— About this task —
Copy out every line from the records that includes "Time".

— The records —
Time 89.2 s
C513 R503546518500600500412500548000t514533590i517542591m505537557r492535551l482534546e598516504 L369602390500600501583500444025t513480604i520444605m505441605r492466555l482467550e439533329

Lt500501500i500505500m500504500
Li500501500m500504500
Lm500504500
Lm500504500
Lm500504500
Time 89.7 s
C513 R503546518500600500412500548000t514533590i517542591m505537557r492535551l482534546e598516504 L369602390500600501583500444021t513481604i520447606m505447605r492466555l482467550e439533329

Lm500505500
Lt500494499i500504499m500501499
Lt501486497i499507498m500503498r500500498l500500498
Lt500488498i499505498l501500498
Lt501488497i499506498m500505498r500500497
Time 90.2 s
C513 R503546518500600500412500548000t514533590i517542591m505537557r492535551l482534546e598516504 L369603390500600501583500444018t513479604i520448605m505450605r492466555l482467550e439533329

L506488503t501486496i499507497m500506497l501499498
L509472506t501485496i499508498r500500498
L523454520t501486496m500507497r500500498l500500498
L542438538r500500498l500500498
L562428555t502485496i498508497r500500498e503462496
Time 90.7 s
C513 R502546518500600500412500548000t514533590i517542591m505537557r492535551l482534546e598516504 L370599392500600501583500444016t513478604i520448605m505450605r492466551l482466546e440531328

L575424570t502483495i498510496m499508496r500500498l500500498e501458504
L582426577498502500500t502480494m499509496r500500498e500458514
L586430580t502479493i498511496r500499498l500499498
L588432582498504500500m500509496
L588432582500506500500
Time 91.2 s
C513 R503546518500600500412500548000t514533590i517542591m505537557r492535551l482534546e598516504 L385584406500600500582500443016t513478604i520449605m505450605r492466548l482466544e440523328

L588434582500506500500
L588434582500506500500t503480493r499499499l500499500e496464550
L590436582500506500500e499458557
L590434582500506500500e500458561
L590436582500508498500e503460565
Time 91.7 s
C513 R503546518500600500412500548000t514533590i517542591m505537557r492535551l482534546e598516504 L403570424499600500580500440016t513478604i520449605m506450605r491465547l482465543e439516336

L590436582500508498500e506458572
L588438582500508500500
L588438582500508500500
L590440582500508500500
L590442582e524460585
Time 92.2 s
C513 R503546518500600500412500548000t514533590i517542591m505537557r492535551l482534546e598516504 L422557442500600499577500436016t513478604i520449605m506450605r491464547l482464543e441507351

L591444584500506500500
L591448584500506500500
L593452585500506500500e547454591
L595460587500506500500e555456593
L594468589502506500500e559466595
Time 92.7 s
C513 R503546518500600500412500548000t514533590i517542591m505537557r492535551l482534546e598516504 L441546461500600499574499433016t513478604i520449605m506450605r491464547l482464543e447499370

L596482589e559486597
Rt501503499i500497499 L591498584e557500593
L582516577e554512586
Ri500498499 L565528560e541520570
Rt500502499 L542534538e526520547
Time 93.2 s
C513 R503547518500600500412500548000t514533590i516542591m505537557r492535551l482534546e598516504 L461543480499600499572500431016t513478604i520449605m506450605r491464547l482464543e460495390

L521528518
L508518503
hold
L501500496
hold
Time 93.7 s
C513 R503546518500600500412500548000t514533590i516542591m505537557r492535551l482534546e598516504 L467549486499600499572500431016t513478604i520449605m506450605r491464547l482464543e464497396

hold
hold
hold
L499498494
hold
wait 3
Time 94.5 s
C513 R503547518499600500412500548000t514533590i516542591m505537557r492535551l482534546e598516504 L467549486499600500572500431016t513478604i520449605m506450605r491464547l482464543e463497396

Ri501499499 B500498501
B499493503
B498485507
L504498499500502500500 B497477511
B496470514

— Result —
Time 89.2 s
Time 89.7 s
Time 90.2 s
Time 90.7 s
Time 91.2 s
Time 91.7 s
Time 92.2 s
Time 92.7 s
Time 93.2 s
Time 93.7 s
Time 94.5 s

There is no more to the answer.